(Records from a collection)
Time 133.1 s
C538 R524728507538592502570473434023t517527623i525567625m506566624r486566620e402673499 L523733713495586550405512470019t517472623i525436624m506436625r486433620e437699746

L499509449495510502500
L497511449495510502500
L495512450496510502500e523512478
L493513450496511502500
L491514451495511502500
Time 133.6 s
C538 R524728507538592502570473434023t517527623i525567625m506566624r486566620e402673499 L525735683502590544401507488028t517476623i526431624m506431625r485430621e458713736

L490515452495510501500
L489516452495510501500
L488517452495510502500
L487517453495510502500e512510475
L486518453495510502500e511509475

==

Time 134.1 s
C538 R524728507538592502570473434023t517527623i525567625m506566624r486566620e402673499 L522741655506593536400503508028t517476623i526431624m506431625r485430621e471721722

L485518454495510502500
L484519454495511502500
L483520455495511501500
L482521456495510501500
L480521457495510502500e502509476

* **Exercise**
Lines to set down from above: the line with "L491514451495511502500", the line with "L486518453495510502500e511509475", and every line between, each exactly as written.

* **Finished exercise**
L491514451495511502500
Time 133.6 s
C538 R524728507538592502570473434023t517527623i525567625m506566624r486566620e402673499 L525735683502590544401507488028t517476623i526431624m506431625r485430621e458713736

L490515452495510501500
L489516452495510501500
L488517452495510502500
L487517453495510502500e512510475
L486518453495510502500e511509475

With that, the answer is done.